Die im Rechtsmittel reklamierte Unbesonnenheit (§ 34 Abs 1 Z 7 StGB) setzt voraus, dass der Tat keine kriminelle Neigung oder grundsätzliche Geringschätzung fremder Interessen zugrunde liegt (RIS-Justiz RS0091026). Davon kann aber vor dem Hintergrund der spezifisch einschlägigen Vorstrafen des Angeklagten keine Rede sein (vgl auch RIS-Justiz RS0090997).

Auch der Berauschung des Angeklagten zum Tatzeitpunkt kommt der Berufung zuwider keine mildernde Wirkung zu, könnte dies doch nur ausnahmsweise dann der Fall sein, wenn der Vorwurf, dass sich der Täter in einen solchen Zustand versetzt hat, die durch den Rauschzustand bewirkte Herabsetzung der Zurechnungsfähigkeit nicht aufwöge, wofür fallbezogen keine Anhaltspunkte vorliegen (RIS-Justiz RS0091056).

Trotz der solcherart zum Nachteil des Angeklagten korrigierten Strafzumessungslage erweist sich die verhängte Unrechtsfolge selbst unter Berücksichtigung von dessen einschlägiger Vorstrafenbelastung als zu streng bemessen, weshalb sie im spruchgemäßen Ausmaß zu reduzieren war.

Demgegenüber scheitert die begehrte Anwendung des § 43a Abs 3 StGB am einschlägig massiv getrübten Vorleben des Angeklagten.

Schließlich ist der gegen den Privatbeteiligtenzuspruch gerichteten Berufung schon deshalb kein Erfolg beschieden, weil dieser auf dem Anerkenntnis des Berufungswerbers beruht (ON 21 S 11; vgl dazu RIS-Justiz RS0101255; Spenling in Fuchs/Ratz , WK StPO § 369 Rz 14).
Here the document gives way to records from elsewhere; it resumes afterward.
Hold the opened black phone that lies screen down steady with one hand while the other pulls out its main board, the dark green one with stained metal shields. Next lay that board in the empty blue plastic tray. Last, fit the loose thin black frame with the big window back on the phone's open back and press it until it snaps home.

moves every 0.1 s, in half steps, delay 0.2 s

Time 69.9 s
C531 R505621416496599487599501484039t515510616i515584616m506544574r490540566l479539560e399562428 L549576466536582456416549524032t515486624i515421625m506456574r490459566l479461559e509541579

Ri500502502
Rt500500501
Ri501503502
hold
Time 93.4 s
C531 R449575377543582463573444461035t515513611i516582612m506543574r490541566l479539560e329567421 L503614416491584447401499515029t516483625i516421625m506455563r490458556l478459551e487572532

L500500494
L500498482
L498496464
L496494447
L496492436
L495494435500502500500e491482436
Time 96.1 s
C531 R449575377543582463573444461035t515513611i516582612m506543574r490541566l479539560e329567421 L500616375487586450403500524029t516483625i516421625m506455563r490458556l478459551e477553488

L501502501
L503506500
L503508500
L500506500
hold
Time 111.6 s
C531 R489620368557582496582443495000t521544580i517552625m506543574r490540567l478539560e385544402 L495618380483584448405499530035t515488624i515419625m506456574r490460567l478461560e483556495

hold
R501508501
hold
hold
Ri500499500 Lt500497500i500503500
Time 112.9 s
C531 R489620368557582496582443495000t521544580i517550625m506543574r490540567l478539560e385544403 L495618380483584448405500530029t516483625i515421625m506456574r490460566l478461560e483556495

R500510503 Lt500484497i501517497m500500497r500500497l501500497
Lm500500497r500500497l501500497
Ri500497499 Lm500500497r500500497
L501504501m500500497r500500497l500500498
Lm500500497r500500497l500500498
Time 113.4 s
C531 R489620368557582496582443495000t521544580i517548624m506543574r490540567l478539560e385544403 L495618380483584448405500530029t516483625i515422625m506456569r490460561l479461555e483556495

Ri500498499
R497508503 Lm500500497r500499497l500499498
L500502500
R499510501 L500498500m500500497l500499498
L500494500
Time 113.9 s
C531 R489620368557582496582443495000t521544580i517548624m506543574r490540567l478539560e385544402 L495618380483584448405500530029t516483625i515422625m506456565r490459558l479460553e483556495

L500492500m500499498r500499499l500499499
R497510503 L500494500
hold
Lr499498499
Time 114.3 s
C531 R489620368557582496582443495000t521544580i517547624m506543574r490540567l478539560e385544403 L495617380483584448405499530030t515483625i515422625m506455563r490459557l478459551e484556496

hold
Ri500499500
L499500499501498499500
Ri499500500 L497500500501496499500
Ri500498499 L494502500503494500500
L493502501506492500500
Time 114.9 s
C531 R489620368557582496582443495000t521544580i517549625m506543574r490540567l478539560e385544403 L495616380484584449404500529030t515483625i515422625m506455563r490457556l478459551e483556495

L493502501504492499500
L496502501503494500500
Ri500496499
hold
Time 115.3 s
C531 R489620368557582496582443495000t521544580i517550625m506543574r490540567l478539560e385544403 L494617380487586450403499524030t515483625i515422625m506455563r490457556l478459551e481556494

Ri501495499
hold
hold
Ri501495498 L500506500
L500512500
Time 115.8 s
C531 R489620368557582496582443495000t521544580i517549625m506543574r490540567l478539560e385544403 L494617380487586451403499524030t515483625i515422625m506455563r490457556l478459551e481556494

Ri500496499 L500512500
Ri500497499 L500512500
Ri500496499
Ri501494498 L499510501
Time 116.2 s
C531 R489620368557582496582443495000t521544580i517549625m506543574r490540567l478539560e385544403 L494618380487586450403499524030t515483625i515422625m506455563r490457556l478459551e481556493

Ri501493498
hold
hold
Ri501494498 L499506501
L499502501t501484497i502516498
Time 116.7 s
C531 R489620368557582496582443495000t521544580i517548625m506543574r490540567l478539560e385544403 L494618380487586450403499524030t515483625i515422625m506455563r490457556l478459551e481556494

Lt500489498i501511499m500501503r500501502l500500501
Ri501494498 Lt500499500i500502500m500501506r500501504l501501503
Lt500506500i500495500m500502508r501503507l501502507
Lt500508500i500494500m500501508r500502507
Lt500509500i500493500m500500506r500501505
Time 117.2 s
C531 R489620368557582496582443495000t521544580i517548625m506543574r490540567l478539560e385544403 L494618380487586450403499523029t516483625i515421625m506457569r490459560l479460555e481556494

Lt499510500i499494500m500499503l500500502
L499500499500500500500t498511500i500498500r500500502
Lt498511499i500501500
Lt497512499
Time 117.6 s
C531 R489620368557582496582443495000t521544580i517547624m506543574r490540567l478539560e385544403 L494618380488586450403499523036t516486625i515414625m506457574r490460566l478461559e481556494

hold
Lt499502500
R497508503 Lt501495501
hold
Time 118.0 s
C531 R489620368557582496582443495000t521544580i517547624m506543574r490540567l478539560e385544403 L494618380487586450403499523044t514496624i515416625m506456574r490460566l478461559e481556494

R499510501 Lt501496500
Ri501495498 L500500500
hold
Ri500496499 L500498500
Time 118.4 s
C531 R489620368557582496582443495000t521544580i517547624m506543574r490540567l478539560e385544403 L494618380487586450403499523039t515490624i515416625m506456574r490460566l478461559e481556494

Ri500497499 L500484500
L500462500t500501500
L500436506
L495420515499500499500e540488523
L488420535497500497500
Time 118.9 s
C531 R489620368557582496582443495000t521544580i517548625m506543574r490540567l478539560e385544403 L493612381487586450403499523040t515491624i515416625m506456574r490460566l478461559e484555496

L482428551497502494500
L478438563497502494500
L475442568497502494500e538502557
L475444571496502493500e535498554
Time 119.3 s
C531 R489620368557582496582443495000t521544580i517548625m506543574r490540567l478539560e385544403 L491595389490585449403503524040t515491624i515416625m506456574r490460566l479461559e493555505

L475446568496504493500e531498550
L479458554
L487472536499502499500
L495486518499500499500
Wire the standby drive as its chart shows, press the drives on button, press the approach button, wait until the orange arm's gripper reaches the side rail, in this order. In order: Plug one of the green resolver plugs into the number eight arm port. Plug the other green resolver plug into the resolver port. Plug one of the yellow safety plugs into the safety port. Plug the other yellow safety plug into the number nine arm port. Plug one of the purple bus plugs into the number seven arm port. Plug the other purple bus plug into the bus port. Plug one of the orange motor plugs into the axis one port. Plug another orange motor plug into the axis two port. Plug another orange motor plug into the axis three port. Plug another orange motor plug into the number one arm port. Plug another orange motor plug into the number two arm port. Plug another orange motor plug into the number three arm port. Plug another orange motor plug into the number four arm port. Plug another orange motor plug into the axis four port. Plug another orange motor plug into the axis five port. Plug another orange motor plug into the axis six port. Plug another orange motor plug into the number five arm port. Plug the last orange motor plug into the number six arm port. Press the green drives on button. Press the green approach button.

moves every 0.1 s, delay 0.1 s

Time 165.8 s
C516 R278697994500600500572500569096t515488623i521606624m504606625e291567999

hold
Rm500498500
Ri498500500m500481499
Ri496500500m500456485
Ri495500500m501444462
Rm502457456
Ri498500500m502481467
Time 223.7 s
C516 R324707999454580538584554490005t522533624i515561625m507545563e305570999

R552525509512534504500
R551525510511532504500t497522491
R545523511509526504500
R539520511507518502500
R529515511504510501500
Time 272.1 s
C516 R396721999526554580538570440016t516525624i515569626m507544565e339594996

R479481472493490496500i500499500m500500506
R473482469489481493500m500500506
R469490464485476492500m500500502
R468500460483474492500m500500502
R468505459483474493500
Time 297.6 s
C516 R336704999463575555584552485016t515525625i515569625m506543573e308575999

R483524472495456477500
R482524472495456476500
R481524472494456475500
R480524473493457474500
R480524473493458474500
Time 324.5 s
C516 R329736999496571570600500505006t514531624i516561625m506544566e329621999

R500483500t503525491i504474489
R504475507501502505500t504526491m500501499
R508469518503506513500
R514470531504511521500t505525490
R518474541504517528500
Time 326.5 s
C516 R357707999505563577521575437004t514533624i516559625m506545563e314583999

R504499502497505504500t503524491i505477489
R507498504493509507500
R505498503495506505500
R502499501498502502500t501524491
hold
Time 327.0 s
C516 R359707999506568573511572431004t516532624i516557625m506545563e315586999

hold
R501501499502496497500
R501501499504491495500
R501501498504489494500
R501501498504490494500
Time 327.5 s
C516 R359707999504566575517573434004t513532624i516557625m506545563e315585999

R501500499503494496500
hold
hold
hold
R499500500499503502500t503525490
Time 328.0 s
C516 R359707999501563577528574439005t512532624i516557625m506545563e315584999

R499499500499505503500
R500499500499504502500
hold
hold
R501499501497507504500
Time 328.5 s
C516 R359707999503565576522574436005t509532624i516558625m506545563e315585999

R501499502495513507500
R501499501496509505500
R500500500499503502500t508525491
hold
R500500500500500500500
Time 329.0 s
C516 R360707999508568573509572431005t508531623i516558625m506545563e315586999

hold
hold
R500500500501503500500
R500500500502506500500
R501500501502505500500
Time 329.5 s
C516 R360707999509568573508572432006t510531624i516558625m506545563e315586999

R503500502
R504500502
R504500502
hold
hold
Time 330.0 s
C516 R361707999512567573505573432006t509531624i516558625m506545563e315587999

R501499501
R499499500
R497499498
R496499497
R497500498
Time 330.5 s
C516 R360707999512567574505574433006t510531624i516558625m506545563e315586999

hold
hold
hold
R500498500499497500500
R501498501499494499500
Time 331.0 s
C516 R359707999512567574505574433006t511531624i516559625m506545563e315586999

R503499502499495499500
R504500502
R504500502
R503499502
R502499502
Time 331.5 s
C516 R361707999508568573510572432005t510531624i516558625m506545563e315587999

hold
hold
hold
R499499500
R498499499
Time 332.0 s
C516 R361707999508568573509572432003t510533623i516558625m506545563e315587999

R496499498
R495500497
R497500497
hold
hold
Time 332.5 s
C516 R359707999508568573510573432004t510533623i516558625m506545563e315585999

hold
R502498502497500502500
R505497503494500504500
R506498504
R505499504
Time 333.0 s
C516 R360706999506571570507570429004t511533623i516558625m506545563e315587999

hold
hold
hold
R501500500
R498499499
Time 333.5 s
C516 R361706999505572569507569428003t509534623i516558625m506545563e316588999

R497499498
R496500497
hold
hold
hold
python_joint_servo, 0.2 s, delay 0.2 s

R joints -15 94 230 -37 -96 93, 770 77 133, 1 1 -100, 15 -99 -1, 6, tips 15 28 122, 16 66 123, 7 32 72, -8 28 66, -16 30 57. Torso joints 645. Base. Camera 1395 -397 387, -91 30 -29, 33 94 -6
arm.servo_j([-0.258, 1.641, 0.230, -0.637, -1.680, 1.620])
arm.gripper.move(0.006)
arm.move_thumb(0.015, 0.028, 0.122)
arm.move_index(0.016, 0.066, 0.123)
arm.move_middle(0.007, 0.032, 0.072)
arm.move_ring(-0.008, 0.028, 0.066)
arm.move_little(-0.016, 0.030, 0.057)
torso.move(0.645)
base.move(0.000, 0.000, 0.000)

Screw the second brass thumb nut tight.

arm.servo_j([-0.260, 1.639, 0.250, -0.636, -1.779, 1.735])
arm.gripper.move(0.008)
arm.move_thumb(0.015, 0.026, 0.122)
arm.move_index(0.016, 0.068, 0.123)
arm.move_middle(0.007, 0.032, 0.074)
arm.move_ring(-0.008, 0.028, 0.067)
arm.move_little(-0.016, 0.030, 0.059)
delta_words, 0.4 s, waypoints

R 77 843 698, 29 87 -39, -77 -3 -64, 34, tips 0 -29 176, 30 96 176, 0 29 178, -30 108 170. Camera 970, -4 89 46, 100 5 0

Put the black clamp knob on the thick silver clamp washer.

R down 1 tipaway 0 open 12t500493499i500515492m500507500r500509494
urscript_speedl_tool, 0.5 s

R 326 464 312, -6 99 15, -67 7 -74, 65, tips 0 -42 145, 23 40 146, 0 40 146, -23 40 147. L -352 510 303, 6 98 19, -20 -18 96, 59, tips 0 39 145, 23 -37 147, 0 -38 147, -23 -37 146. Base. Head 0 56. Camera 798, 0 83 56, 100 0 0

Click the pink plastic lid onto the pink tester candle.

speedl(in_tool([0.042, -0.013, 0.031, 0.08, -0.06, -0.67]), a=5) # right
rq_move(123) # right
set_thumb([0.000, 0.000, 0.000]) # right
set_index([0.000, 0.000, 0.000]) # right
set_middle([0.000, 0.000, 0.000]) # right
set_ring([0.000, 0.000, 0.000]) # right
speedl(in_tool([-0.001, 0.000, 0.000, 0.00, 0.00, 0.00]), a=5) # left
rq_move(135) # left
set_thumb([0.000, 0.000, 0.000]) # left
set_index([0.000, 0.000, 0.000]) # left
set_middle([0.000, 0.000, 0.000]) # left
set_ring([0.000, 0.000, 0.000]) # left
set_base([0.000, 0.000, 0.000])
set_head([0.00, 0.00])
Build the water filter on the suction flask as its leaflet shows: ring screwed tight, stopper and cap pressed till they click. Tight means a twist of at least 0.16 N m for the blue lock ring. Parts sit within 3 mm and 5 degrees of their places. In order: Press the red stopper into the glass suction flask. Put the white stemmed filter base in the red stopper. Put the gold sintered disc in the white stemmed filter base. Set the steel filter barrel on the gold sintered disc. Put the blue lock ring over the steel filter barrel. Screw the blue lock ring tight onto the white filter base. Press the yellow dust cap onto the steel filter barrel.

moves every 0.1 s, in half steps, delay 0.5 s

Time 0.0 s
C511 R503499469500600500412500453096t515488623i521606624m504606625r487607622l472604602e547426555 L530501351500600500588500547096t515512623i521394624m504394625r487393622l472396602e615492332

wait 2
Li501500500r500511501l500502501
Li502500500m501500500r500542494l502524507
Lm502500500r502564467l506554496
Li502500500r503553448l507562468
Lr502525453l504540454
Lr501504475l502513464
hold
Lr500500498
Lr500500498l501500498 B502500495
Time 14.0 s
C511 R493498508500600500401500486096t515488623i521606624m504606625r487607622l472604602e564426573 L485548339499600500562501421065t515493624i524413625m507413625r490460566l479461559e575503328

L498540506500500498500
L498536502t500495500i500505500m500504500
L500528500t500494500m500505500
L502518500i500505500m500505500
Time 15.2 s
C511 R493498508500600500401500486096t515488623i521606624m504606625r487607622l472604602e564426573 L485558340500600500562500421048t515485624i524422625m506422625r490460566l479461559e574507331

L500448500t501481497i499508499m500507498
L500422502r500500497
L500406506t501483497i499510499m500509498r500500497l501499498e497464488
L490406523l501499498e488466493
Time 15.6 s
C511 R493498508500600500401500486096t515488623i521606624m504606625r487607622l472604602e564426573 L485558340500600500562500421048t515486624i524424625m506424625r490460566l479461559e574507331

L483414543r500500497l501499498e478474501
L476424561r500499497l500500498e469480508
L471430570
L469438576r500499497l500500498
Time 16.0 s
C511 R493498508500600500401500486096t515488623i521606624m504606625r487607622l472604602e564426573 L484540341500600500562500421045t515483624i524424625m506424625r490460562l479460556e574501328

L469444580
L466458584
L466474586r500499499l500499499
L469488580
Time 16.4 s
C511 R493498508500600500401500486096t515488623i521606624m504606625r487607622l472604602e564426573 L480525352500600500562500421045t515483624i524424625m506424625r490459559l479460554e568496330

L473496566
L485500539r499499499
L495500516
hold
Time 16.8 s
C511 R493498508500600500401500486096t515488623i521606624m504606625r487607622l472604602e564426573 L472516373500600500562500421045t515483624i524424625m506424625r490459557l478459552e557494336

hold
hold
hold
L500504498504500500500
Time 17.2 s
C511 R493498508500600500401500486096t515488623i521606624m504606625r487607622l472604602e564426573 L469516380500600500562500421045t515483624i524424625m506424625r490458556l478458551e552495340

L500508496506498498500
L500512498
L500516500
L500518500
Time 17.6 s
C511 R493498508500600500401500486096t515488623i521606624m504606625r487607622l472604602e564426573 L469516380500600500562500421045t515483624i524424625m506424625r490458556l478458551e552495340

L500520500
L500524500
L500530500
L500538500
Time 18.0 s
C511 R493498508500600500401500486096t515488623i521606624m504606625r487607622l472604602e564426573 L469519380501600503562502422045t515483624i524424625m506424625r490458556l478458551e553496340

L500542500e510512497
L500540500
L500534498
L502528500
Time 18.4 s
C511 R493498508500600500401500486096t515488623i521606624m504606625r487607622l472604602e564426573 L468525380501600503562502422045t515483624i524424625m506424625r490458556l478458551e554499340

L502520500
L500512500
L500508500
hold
Überdies traf das Erstgericht aber ohnehin alle für den Privatbeteiligtenzuspruch erforderlichen Konstatierungen zum objektiven Sachverhalt sowie zur subjektiven Tatseite und begründete diese nachvollziehbar. Ausgehend von den festgestellten (US 4), auf dem polizeiamtsärztlichen Gutachten vom 10. Dezember 2024 (ON 7.3) gegründeten Urteilsannahmen lässt sich gemäß § 1325 ABGB ein Schmerzengeldanspruch in Höhe von 1.000 Euro zur Abgeltung der durch diese Verletzungen erlittenen Unbill leicht ableiten und stellt sich nicht als überhöht dar.